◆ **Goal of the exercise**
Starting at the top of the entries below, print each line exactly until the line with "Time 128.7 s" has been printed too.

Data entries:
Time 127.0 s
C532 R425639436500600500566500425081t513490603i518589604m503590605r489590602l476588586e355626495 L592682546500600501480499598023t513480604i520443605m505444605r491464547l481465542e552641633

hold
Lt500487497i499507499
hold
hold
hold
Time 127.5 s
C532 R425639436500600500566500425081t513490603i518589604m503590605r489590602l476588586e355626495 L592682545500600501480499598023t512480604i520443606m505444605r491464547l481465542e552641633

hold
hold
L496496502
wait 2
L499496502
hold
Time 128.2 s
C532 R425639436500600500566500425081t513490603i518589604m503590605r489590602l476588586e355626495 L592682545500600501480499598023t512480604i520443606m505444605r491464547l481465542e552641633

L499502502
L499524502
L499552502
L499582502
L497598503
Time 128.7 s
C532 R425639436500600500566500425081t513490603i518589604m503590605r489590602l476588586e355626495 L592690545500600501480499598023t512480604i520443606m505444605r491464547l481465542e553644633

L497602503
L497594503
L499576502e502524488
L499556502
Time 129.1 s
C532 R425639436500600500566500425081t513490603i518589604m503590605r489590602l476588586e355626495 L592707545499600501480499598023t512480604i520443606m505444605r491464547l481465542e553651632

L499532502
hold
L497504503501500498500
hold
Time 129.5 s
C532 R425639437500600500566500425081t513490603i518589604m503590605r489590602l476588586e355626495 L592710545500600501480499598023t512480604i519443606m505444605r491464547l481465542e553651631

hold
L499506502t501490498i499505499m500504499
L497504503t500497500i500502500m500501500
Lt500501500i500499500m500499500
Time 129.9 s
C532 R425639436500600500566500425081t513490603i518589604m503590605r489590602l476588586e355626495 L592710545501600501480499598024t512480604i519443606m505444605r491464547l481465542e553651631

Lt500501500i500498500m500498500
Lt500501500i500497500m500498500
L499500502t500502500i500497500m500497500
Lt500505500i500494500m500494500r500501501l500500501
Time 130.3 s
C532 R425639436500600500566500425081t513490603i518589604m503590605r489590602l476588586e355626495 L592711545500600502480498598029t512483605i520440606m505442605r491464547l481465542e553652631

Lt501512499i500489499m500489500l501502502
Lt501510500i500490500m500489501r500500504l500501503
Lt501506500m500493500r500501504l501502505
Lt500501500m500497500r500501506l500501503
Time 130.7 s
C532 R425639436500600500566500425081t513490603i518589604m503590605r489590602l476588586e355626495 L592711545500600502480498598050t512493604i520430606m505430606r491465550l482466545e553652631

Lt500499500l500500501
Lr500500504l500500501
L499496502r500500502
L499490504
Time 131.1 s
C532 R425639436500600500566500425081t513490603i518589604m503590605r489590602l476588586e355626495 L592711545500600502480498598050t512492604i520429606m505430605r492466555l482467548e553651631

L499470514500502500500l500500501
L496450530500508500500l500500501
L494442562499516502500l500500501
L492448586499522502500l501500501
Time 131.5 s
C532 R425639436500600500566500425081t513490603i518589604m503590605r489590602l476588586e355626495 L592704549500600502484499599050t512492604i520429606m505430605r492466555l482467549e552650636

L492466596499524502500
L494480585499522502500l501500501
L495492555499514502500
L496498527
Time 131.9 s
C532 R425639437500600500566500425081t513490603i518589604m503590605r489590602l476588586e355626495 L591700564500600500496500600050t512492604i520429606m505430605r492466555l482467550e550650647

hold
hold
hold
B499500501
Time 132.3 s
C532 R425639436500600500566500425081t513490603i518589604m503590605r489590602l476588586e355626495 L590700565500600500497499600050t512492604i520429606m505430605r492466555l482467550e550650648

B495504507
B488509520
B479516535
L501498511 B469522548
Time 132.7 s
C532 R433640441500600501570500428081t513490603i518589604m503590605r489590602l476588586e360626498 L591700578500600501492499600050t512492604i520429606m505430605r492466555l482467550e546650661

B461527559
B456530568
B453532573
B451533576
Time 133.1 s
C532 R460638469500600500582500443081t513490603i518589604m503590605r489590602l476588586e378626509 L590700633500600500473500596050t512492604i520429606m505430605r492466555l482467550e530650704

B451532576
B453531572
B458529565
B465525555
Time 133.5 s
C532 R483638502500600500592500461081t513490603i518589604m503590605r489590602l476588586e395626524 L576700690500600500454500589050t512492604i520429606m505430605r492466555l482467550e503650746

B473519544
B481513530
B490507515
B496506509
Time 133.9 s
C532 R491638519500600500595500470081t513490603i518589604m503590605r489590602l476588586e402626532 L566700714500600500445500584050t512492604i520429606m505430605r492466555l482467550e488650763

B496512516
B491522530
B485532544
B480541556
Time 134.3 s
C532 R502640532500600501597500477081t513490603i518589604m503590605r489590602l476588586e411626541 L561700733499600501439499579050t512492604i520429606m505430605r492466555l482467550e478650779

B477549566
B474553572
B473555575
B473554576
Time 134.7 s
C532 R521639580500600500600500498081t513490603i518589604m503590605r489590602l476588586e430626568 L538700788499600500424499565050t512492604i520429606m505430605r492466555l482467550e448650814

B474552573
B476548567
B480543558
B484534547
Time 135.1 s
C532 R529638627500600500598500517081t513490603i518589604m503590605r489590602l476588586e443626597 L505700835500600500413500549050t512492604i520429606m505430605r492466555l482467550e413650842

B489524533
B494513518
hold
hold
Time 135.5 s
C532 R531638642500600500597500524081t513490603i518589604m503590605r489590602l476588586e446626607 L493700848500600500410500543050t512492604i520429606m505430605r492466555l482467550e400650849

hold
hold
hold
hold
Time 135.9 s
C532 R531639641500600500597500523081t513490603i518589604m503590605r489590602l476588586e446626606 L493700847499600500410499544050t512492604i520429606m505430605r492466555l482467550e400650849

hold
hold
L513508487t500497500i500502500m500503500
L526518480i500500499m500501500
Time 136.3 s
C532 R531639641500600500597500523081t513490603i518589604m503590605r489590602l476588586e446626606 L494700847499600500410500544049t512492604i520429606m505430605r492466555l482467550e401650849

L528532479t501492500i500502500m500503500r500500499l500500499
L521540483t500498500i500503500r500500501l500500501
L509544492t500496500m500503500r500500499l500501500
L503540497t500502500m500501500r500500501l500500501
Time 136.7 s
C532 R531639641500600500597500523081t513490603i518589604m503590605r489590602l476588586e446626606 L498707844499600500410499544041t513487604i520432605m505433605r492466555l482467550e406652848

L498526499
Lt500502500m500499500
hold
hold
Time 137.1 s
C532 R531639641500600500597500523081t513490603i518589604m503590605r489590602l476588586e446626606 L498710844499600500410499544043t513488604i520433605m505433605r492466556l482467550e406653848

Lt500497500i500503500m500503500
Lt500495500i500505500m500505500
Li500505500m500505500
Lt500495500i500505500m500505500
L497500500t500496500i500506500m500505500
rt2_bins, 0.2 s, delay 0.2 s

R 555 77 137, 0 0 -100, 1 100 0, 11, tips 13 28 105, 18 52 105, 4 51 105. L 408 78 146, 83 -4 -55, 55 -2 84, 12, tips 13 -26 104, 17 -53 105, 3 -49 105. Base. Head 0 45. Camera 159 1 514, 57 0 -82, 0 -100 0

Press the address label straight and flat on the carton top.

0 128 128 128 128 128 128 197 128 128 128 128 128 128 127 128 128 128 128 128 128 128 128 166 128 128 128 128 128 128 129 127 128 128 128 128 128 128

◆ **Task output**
Time 127.0 s
C532 R425639436500600500566500425081t513490603i518589604m503590605r489590602l476588586e355626495 L592682546500600501480499598023t513480604i520443605m505444605r491464547l481465542e552641633

hold
Lt500487497i499507499
hold
hold
hold
Time 127.5 s
C532 R425639436500600500566500425081t513490603i518589604m503590605r489590602l476588586e355626495 L592682545500600501480499598023t512480604i520443606m505444605r491464547l481465542e552641633

hold
hold
L496496502
wait 2
L499496502
hold
Time 128.2 s
C532 R425639436500600500566500425081t513490603i518589604m503590605r489590602l476588586e355626495 L592682545500600501480499598023t512480604i520443606m505444605r491464547l481465542e552641633

L499502502
L499524502
L499552502
L499582502
L497598503
Time 128.7 s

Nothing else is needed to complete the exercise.